Our pfSense environment is quite simple: 2 Gateway groups, 1 OpenVPN connection.
It has 2 dedicated NICs (1 for each WAN connection) and 1 NIC shared with other VMs for LAN.
1 gateway group for openvpn traffic, the other gateway group with inverted tiers for internet access.

It looks like if I put some traffic on one of the WAN connections both tend to get a lot of packet loss and the remotedesktop access via openvpn connection (and the other connection too) gets very laggy.

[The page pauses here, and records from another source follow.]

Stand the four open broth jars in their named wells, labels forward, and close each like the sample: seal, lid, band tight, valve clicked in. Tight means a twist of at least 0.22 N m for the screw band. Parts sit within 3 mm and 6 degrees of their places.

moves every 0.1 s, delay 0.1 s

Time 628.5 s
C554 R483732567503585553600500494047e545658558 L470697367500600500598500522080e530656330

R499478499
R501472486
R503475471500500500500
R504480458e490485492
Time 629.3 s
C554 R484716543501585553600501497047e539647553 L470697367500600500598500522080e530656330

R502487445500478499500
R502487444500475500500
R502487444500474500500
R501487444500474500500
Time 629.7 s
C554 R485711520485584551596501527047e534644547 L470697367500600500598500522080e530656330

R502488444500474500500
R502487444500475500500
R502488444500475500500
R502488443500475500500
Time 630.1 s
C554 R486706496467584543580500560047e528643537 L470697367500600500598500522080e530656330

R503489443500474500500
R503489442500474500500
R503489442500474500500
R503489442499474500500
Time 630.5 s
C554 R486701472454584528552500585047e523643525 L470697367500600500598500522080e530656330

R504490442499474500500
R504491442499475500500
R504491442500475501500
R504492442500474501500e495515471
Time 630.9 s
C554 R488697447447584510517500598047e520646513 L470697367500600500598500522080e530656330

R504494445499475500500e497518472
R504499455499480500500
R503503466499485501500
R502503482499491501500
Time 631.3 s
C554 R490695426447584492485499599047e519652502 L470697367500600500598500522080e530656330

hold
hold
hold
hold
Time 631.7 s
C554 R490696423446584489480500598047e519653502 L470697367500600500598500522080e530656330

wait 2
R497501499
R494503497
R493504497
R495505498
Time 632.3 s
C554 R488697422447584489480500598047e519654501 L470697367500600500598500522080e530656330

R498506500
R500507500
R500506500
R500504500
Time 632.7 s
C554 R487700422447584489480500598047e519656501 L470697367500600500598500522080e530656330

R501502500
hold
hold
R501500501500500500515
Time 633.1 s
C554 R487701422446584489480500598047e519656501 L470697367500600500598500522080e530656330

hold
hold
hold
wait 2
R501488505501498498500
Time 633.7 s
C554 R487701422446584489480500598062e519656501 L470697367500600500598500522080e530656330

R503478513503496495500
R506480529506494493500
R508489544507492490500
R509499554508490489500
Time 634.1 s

I'll roll-back to 2.2.6 today and check if this fixes the problem. Maybe I just didn't recognize it under 2.2.6.

pciccone

Do indeed let me know if you become stable on your 2.2.6 rollback. I have a feeling things will go back to normal. Also check (at least for testing) that VMQ is disabled on Hyper-V for all vNICs on the pfSense VM. There are some manufactures that this will cause packet loss. This was a known issue for us, on certain DELL servers that use Broadcom (I think?) chipsets.

InAr

We have/had VMQ disabled on all interfaces with 2.2.6 and with 2.3.1-p1.

With 2.3.1-p1 the packet loss started every morning when user started to login onto the ms remotedesktop server via openvpn connection or whenever a bit more traffic occured.

Now back to 2.2.6 everything seems to works fine.
This morning the connection remained stable without any packet loss during the usual rdp login time.
And putting some heavy load onto the wan connections isn't causing any packet loss.

pciccone

I just found another case of this yesterday where I had to revert this. Completely different network, WAN, building, server, etc. Exact same behavior we are describing. Reverting to 2.2.6 again resolved the problem.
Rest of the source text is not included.